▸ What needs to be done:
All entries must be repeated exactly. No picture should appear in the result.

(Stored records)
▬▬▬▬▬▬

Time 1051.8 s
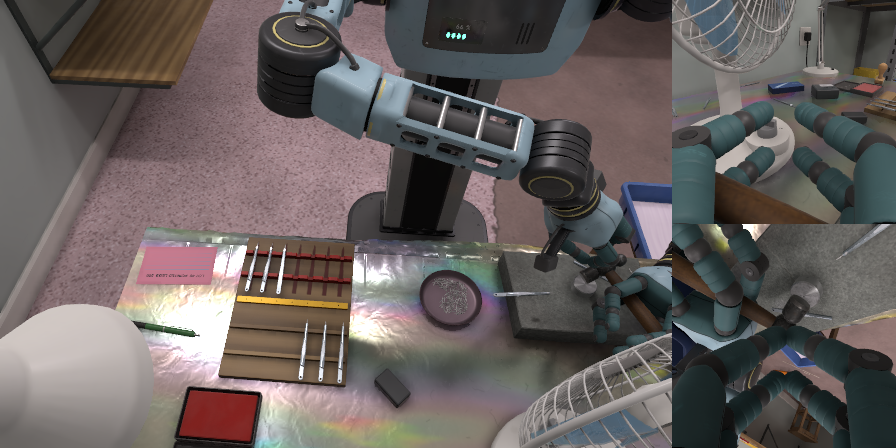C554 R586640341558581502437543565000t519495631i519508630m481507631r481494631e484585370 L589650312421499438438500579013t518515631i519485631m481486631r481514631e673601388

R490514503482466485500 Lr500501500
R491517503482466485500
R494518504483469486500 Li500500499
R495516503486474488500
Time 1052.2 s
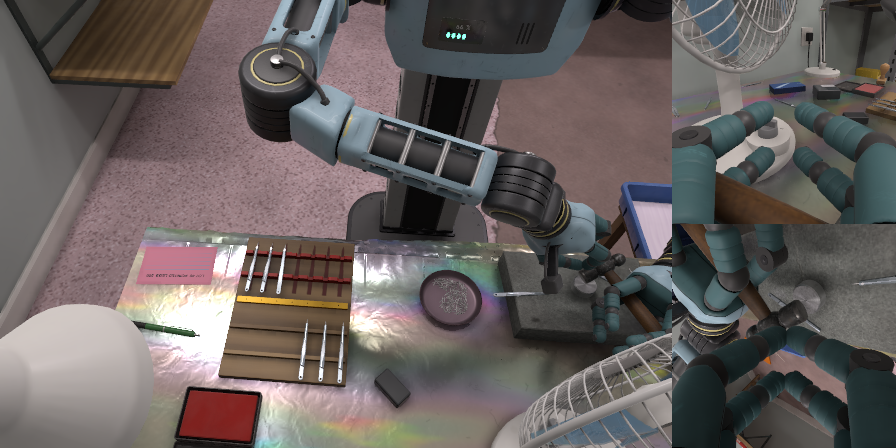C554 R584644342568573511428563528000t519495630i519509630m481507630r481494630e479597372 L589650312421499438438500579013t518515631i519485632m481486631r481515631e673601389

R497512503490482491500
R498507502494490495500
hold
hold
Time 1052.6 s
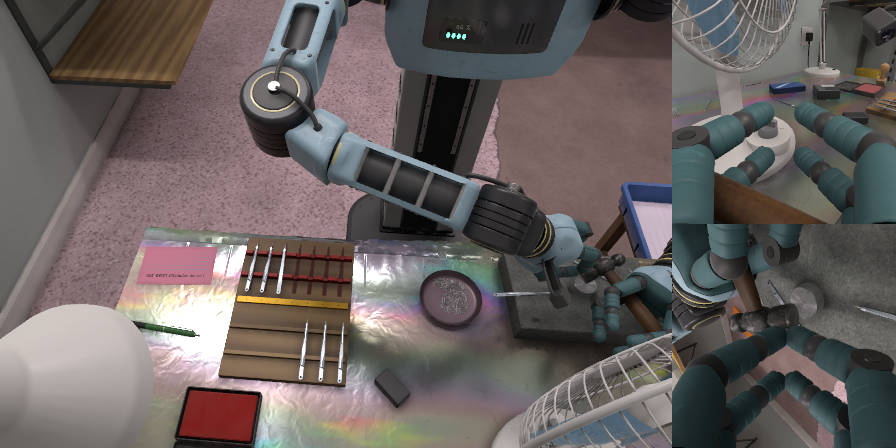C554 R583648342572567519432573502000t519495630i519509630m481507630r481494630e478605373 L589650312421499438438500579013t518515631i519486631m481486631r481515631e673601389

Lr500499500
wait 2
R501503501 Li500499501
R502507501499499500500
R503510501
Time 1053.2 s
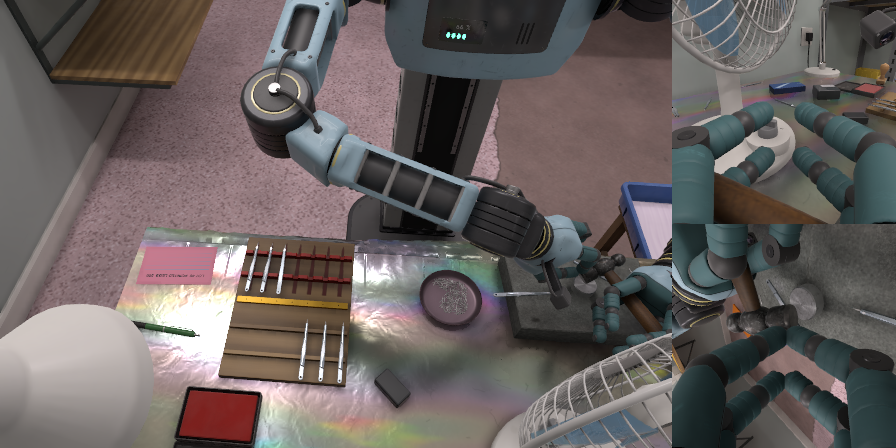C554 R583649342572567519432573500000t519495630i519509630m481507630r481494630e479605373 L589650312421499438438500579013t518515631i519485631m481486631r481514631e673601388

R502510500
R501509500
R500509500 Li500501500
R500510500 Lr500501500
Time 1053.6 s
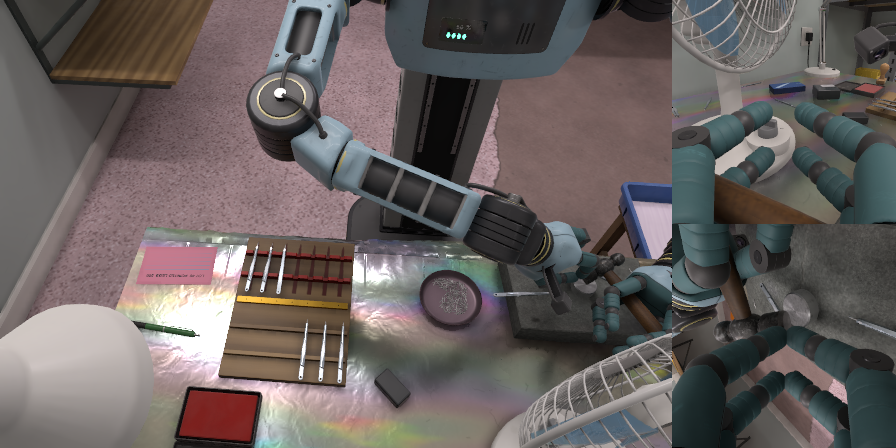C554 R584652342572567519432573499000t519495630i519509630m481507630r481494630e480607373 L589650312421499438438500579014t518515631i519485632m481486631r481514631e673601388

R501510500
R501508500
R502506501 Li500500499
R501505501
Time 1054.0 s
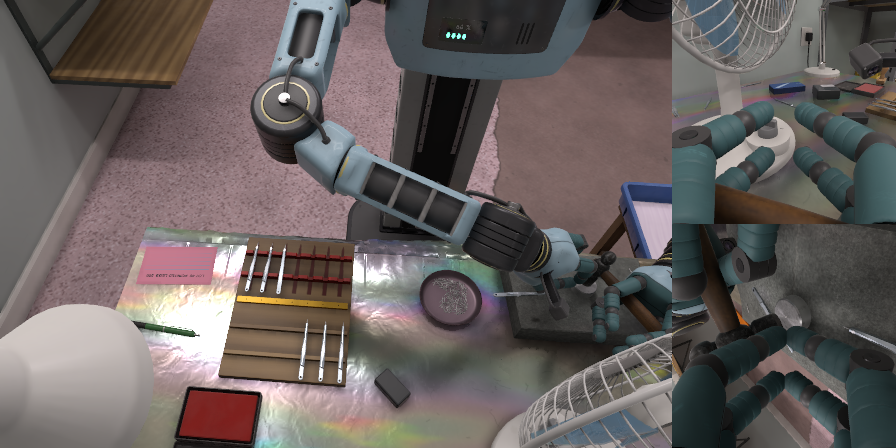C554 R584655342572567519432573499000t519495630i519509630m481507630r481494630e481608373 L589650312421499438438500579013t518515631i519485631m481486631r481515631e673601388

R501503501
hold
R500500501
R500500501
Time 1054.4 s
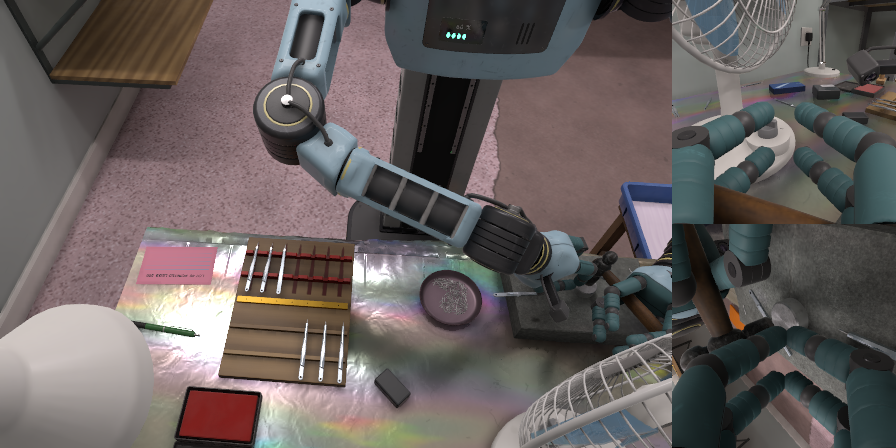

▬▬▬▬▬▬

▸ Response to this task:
Time 1051.8 s
C554 R586640341558581502437543565000t519495631i519508630m481507631r481494631e484585370 L589650312421499438438500579013t518515631i519485631m481486631r481514631e673601388

R490514503482466485500 Lr500501500
R491517503482466485500
R494518504483469486500 Li500500499
R495516503486474488500
Time 1052.2 s
C554 R584644342568573511428563528000t519495630i519509630m481507630r481494630e479597372 L589650312421499438438500579013t518515631i519485632m481486631r481515631e673601389

R497512503490482491500
R498507502494490495500
hold
hold
Time 1052.6 s
C554 R583648342572567519432573502000t519495630i519509630m481507630r481494630e478605373 L589650312421499438438500579013t518515631i519486631m481486631r481515631e673601389

Lr500499500
wait 2
R501503501 Li500499501
R502507501499499500500
R503510501
Time 1053.2 s
C554 R583649342572567519432573500000t519495630i519509630m481507630r481494630e479605373 L589650312421499438438500579013t518515631i519485631m481486631r481514631e673601388

R502510500
R501509500
R500509500 Li500501500
R500510500 Lr500501500
Time 1053.6 s
C554 R584652342572567519432573499000t519495630i519509630m481507630r481494630e480607373 L589650312421499438438500579014t518515631i519485632m481486631r481514631e673601388

R501510500
R501508500
R502506501 Li500500499
R501505501
Time 1054.0 s
C554 R584655342572567519432573499000t519495630i519509630m481507630r481494630e481608373 L589650312421499438438500579013t518515631i519485631m481486631r481515631e673601388

R501503501
hold
R500500501
R500500501
Time 1054.4 s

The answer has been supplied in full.